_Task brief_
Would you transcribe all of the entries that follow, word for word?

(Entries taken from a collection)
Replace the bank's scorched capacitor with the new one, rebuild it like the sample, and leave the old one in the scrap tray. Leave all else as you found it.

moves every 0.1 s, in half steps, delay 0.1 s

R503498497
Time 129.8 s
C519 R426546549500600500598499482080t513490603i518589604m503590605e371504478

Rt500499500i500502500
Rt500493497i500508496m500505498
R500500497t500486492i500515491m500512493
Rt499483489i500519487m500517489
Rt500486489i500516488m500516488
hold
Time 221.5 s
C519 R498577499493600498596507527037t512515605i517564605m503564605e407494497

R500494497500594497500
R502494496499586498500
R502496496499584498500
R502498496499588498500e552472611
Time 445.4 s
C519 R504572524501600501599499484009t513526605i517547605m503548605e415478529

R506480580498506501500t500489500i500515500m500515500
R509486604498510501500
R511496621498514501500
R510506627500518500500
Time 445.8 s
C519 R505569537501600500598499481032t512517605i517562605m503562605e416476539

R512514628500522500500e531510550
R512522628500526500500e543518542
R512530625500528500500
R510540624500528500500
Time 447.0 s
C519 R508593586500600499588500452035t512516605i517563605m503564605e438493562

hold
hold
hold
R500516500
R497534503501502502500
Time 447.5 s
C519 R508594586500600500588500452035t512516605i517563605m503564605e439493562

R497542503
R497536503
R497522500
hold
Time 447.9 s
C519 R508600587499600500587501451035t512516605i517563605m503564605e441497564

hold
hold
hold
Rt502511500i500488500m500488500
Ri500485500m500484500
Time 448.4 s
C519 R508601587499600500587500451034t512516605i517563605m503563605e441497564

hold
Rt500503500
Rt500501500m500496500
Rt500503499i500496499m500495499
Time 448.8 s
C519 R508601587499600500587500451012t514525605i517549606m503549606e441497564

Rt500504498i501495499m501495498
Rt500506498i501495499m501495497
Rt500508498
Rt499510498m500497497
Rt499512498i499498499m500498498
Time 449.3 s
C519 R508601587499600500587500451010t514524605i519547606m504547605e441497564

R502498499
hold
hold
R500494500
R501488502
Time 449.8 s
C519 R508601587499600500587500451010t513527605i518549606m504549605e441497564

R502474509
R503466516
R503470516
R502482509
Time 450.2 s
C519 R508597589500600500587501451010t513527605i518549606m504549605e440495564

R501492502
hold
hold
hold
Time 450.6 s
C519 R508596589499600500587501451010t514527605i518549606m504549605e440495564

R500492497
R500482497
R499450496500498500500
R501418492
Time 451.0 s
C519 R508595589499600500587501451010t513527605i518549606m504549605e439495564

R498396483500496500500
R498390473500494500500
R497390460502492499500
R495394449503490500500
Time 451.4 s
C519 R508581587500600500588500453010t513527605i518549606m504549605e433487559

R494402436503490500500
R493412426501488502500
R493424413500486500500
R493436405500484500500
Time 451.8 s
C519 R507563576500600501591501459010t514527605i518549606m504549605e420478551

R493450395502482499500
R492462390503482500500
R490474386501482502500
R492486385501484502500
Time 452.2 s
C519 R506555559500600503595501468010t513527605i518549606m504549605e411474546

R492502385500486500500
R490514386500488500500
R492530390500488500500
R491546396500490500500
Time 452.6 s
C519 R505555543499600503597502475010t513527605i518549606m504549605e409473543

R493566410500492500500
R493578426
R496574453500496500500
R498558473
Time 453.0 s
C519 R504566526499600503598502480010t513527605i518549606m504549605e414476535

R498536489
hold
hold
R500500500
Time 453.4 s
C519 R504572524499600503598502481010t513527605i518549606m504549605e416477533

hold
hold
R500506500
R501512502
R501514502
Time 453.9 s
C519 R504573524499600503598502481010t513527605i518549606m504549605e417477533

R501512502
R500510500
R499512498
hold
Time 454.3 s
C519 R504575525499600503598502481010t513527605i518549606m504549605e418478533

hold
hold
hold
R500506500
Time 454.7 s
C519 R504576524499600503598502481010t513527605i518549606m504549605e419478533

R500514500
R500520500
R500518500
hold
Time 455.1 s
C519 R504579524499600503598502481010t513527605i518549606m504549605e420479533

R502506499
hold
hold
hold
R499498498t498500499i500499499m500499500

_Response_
Replace the bank's scorched capacitor with the new one, rebuild it like the sample, and leave the old one in the scrap tray. Leave all else as you found it.

moves every 0.1 s, in half steps, delay 0.1 s

R503498497
Time 129.8 s
C519 R426546549500600500598499482080t513490603i518589604m503590605e371504478

Rt500499500i500502500
Rt500493497i500508496m500505498
R500500497t500486492i500515491m500512493
Rt499483489i500519487m500517489
Rt500486489i500516488m500516488
hold
Time 221.5 s
C519 R498577499493600498596507527037t512515605i517564605m503564605e407494497

R500494497500594497500
R502494496499586498500
R502496496499584498500
R502498496499588498500e552472611
Time 445.4 s
C519 R504572524501600501599499484009t513526605i517547605m503548605e415478529

R506480580498506501500t500489500i500515500m500515500
R509486604498510501500
R511496621498514501500
R510506627500518500500
Time 445.8 s
C519 R505569537501600500598499481032t512517605i517562605m503562605e416476539

R512514628500522500500e531510550
R512522628500526500500e543518542
R512530625500528500500
R510540624500528500500
Time 447.0 s
C519 R508593586500600499588500452035t512516605i517563605m503564605e438493562

hold
hold
hold
R500516500
R497534503501502502500
Time 447.5 s
C519 R508594586500600500588500452035t512516605i517563605m503564605e439493562

R497542503
R497536503
R497522500
hold
Time 447.9 s
C519 R508600587499600500587501451035t512516605i517563605m503564605e441497564

hold
hold
hold
Rt502511500i500488500m500488500
Ri500485500m500484500
Time 448.4 s
C519 R508601587499600500587500451034t512516605i517563605m503563605e441497564

hold
Rt500503500
Rt500501500m500496500
Rt500503499i500496499m500495499
Time 448.8 s
C519 R508601587499600500587500451012t514525605i517549606m503549606e441497564

Rt500504498i501495499m501495498
Rt500506498i501495499m501495497
Rt500508498
Rt499510498m500497497
Rt499512498i499498499m500498498
Time 449.3 s
C519 R508601587499600500587500451010t514524605i519547606m504547605e441497564

R502498499
hold
hold
R500494500
R501488502
Time 449.8 s
C519 R508601587499600500587500451010t513527605i518549606m504549605e441497564

R502474509
R503466516
R503470516
R502482509
Time 450.2 s
C519 R508597589500600500587501451010t513527605i518549606m504549605e440495564

R501492502
hold
hold
hold
Time 450.6 s
C519 R508596589499600500587501451010t514527605i518549606m504549605e440495564

R500492497
R500482497
R499450496500498500500
R501418492
Time 451.0 s
C519 R508595589499600500587501451010t513527605i518549606m504549605e439495564

R498396483500496500500
R498390473500494500500
R497390460502492499500
R495394449503490500500
Time 451.4 s
C519 R508581587500600500588500453010t513527605i518549606m504549605e433487559

R494402436503490500500
R493412426501488502500
R493424413500486500500
R493436405500484500500
Time 451.8 s
C519 R507563576500600501591501459010t514527605i518549606m504549605e420478551

R493450395502482499500
R492462390503482500500
R490474386501482502500
R492486385501484502500
Time 452.2 s
C519 R506555559500600503595501468010t513527605i518549606m504549605e411474546

R492502385500486500500
R490514386500488500500
R492530390500488500500
R491546396500490500500
Time 452.6 s
C519 R505555543499600503597502475010t513527605i518549606m504549605e409473543

R493566410500492500500
R493578426
R496574453500496500500
R498558473
Time 453.0 s
C519 R504566526499600503598502480010t513527605i518549606m504549605e414476535

R498536489
hold
hold
R500500500
Time 453.4 s
C519 R504572524499600503598502481010t513527605i518549606m504549605e416477533

hold
hold
R500506500
R501512502
R501514502
Time 453.9 s
C519 R504573524499600503598502481010t513527605i518549606m504549605e417477533

R501512502
R500510500
R499512498
hold
Time 454.3 s
C519 R504575525499600503598502481010t513527605i518549606m504549605e418478533

hold
hold
hold
R500506500
Time 454.7 s
C519 R504576524499600503598502481010t513527605i518549606m504549605e419478533

R500514500
R500520500
R500518500
hold
Time 455.1 s
C519 R504579524499600503598502481010t513527605i518549606m504549605e420479533

R502506499
hold
hold
hold
R499498498t498500499i500499499m500499500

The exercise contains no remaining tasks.